Your CloudForms environment is now re-configured for high availability.

Chapter 4. Applying Updates in a High Availability Environment

Applying software package minor updates (referred to as errata) to appliances in a high availability environment must be performed in a specific order to avoid migrating your databases to the next major CloudForms version.

Prerequisites

Ensure each appliance is registered to Red Hat Subscription Manager and subscribed to the update channels required by CloudForms in order to access updates.

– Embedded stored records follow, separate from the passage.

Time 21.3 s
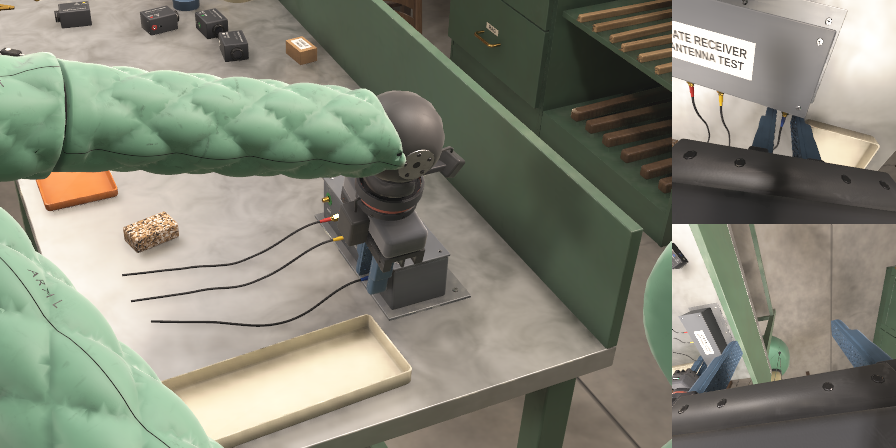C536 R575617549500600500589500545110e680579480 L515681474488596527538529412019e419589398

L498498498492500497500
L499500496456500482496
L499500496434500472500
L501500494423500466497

To verify if your appliance is registered and subscribed to the correct update channels, run:

# yum repolist

Appliances must be subscribed to the following channels:

  • cf-me-5.7-for-rhel-7-rpms
  • rhel-7-server-rpms
  • rhel-server-rhscl-7-rpms

If any appliance shows it is not registered or is missing a subscription to any of these channels, see Registering and Updating Red Hat CloudForms in General Configuration to register and subscribe the appliance.

Updating the Appliances

Follow this procedure to update appliances in your environment without migrating the database to the next major version of CloudForms. Note the appliance to perform each step on: some steps are to be performed only on the database-only appliances, and other steps only on the CloudForms appliances, while some steps apply to all appliances.

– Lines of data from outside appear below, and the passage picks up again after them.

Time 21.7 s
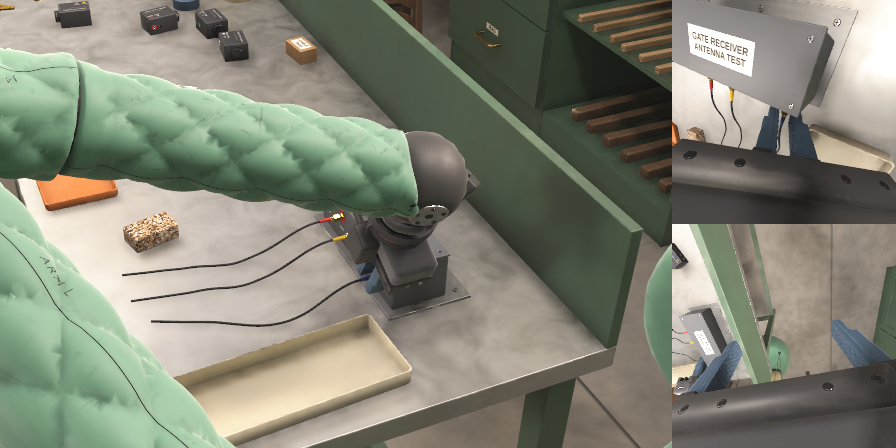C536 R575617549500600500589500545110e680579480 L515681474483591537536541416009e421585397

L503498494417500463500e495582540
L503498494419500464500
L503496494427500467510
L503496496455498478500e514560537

  1. Power off the CloudForms appliances.
  2. Power off the database-only appliances.
  3. Back up each appliance:

    1. Back up the database of your appliance. Take a snapshot if possible.
    2. Back up the following files for disaster recovery, noting which appliance each comes from:

      • /var/www/miq/vmdb/GUID
      • /var/www/miq/vmdb/REGION
    3. Note the hostnames and IP addresses of each appliance. This information is available on the summary screen of the appliance console.
  4. Start each database-only appliance.
  5. Start each CloudForms appliance again, and stop evmserverd on each just after boot:

    # systemctl stop evmserverd
    Note

    This step is not required on the database-only appliances, as evmserverd does not run on them.

  6. Apply updates by running the following on each appliance:

    # yum update
  7. On one of the CloudForms (non-database) appliances, apply any database schema updates included in the errata, and reset the Red Hat and ManageIQ automation domains:

    # vmdb
    # rake db:migrate
    # rake evm:automate:reset
  8. Power off the CloudForms appliances.
  9. Reboot the database-only appliances.
  10. Wait five minutes, then start the CloudForms appliances again.

The appliances in your high availability environment are now up to date.